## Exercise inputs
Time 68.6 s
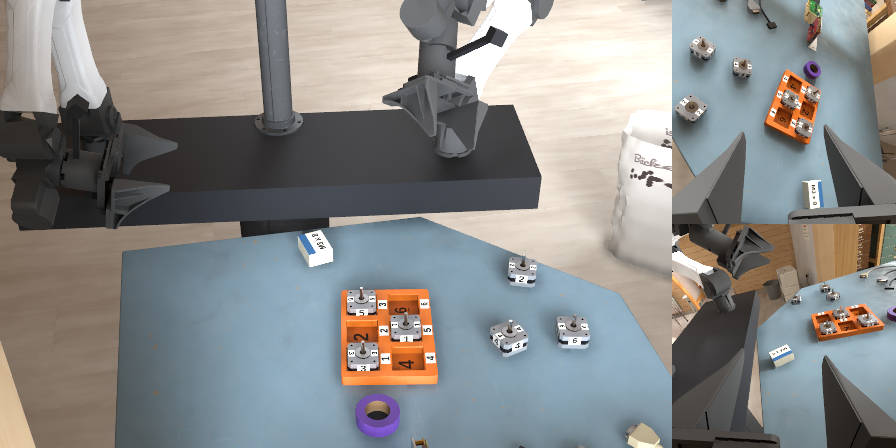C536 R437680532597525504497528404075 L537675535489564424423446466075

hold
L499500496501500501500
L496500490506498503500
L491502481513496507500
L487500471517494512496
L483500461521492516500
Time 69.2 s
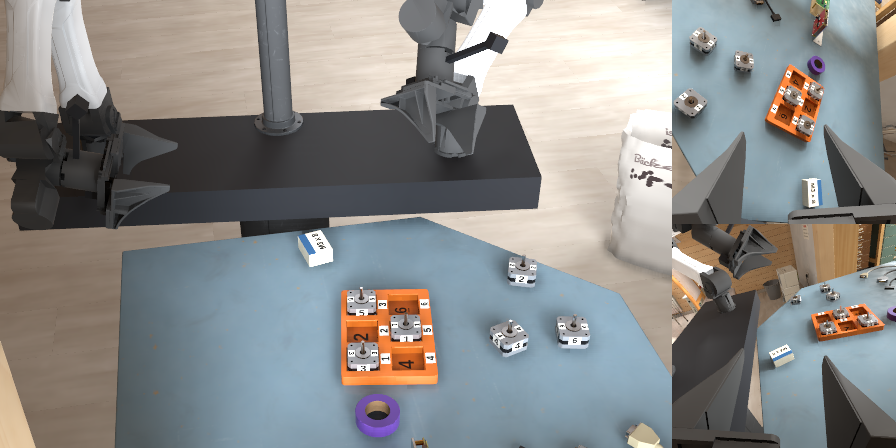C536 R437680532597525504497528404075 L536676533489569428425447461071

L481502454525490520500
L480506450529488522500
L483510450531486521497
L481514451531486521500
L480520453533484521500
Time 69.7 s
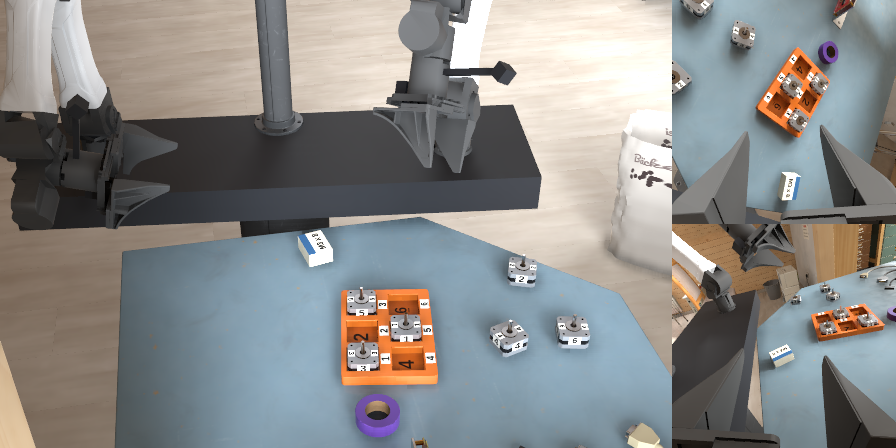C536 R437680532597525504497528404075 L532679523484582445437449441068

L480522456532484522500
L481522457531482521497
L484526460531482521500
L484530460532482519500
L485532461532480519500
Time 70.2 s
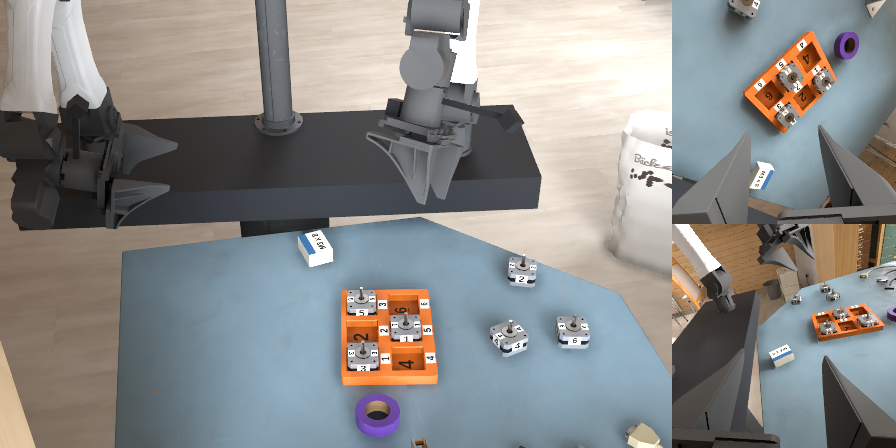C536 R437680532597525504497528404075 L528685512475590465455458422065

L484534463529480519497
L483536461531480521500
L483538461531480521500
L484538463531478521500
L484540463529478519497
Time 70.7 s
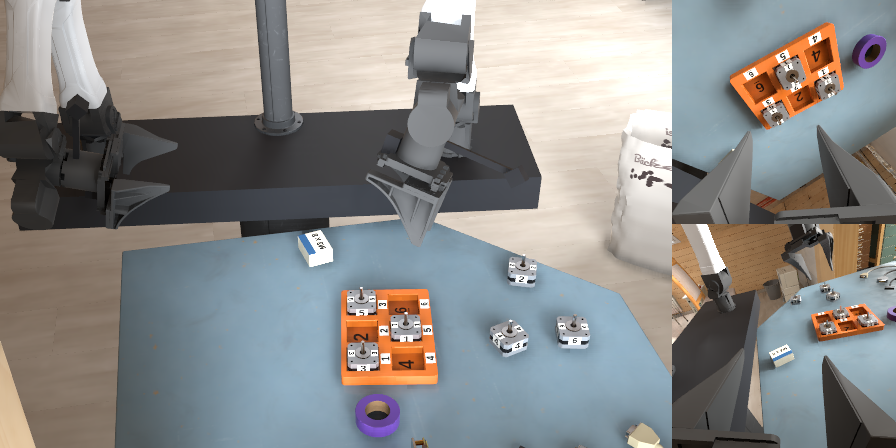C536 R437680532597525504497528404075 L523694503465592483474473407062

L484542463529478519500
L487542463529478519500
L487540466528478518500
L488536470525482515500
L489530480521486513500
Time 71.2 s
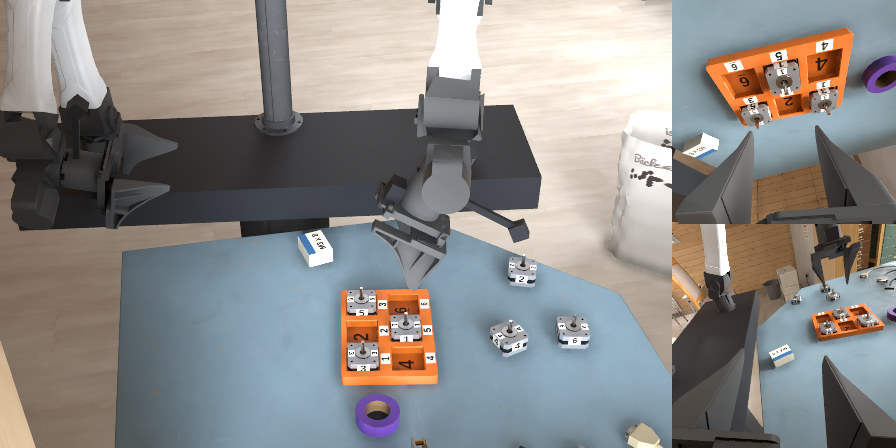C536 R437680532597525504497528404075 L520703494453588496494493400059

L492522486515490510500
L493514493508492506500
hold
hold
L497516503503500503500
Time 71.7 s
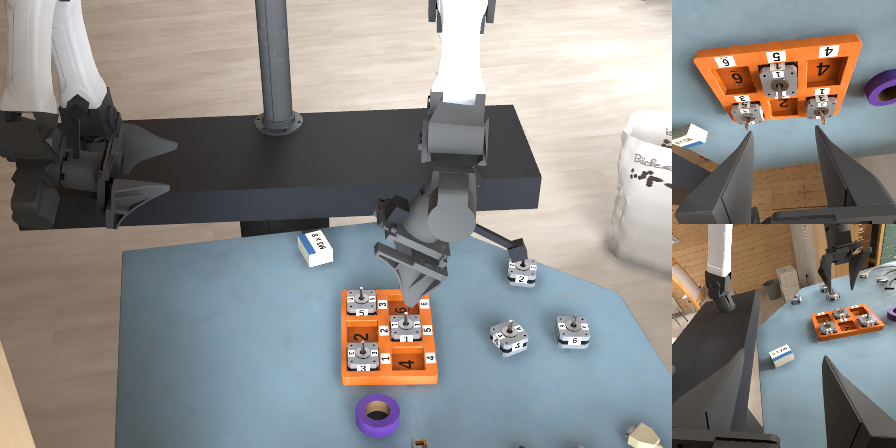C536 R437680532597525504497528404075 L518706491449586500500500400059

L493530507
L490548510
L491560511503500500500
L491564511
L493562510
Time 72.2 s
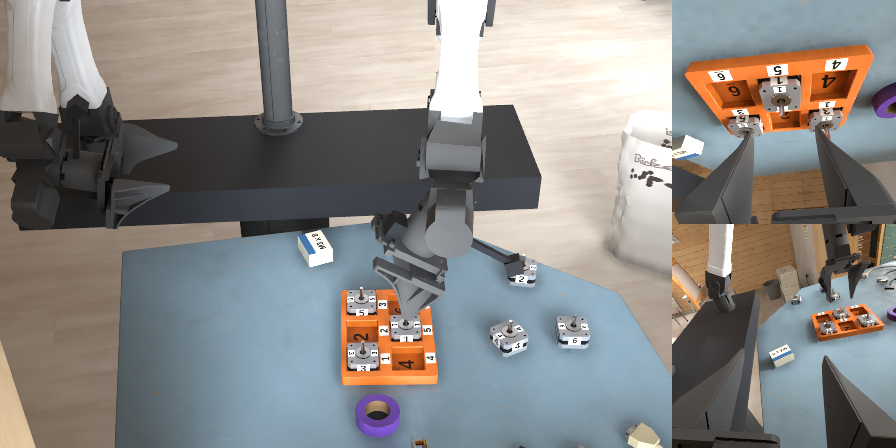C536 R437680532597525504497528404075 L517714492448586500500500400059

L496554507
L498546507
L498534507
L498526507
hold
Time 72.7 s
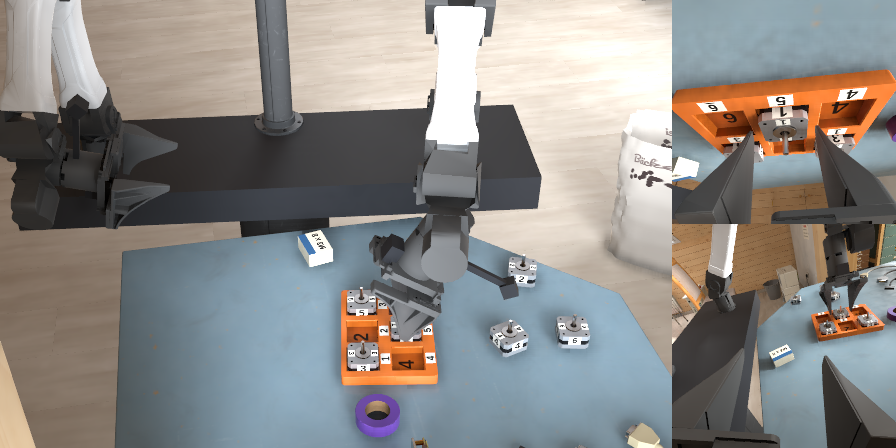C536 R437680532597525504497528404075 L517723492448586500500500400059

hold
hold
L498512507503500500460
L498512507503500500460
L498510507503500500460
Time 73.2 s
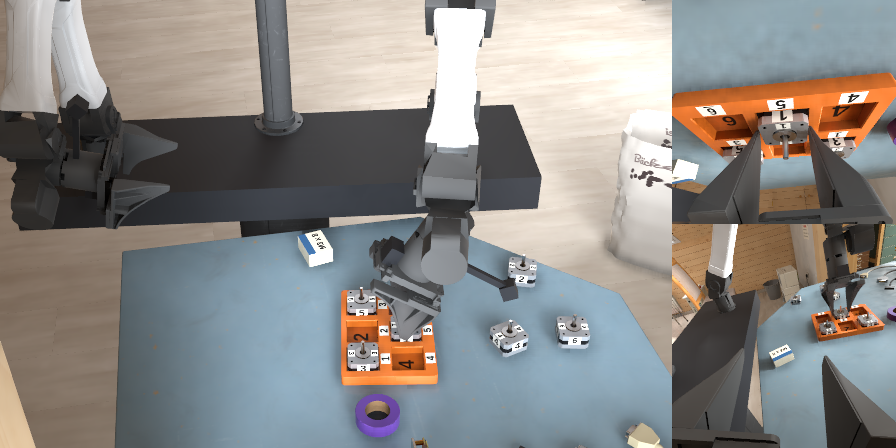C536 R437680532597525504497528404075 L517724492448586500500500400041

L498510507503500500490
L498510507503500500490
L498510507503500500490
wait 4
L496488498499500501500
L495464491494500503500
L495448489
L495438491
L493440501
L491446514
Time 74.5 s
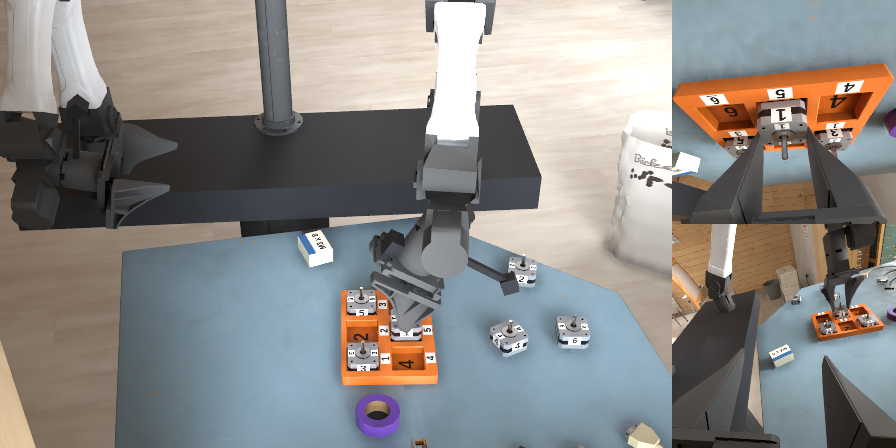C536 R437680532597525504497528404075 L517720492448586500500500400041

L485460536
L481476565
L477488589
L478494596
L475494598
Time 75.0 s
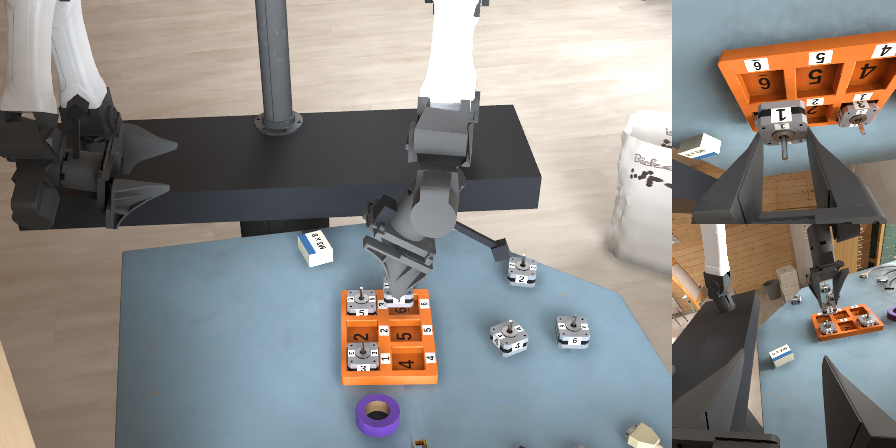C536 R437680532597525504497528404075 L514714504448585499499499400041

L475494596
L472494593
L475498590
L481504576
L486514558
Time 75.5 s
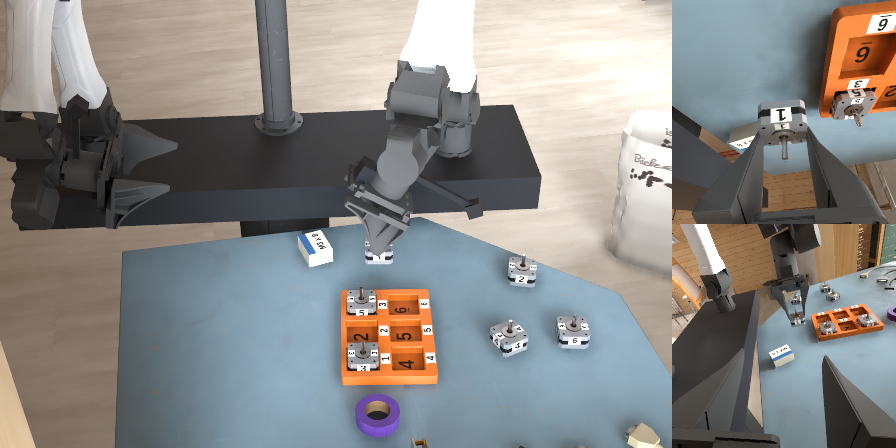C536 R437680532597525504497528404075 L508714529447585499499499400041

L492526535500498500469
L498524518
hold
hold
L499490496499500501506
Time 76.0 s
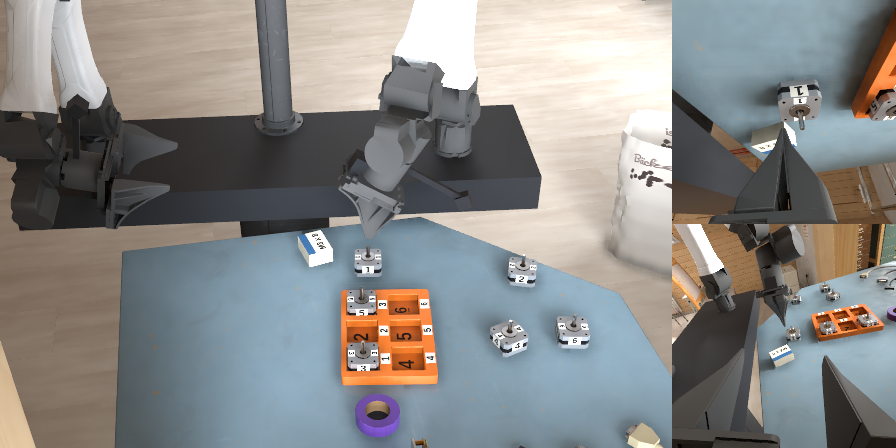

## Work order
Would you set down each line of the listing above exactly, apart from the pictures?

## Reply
Time 68.6 s
C536 R437680532597525504497528404075 L537675535489564424423446466075

hold
L499500496501500501500
L496500490506498503500
L491502481513496507500
L487500471517494512496
L483500461521492516500
Time 69.2 s
C536 R437680532597525504497528404075 L536676533489569428425447461071

L481502454525490520500
L480506450529488522500
L483510450531486521497
L481514451531486521500
L480520453533484521500
Time 69.7 s
C536 R437680532597525504497528404075 L532679523484582445437449441068

L480522456532484522500
L481522457531482521497
L484526460531482521500
L484530460532482519500
L485532461532480519500
Time 70.2 s
C536 R437680532597525504497528404075 L528685512475590465455458422065

L484534463529480519497
L483536461531480521500
L483538461531480521500
L484538463531478521500
L484540463529478519497
Time 70.7 s
C536 R437680532597525504497528404075 L523694503465592483474473407062

L484542463529478519500
L487542463529478519500
L487540466528478518500
L488536470525482515500
L489530480521486513500
Time 71.2 s
C536 R437680532597525504497528404075 L520703494453588496494493400059

L492522486515490510500
L493514493508492506500
hold
hold
L497516503503500503500
Time 71.7 s
C536 R437680532597525504497528404075 L518706491449586500500500400059

L493530507
L490548510
L491560511503500500500
L491564511
L493562510
Time 72.2 s
C536 R437680532597525504497528404075 L517714492448586500500500400059

L496554507
L498546507
L498534507
L498526507
hold
Time 72.7 s
C536 R437680532597525504497528404075 L517723492448586500500500400059

hold
hold
L498512507503500500460
L498512507503500500460
L498510507503500500460
Time 73.2 s
C536 R437680532597525504497528404075 L517724492448586500500500400041

L498510507503500500490
L498510507503500500490
L498510507503500500490
wait 4
L496488498499500501500
L495464491494500503500
L495448489
L495438491
L493440501
L491446514
Time 74.5 s
C536 R437680532597525504497528404075 L517720492448586500500500400041

L485460536
L481476565
L477488589
L478494596
L475494598
Time 75.0 s
C536 R437680532597525504497528404075 L514714504448585499499499400041

L475494596
L472494593
L475498590
L481504576
L486514558
Time 75.5 s
C536 R437680532597525504497528404075 L508714529447585499499499400041

L492526535500498500469
L498524518
hold
hold
L499490496499500501506
Time 76.0 s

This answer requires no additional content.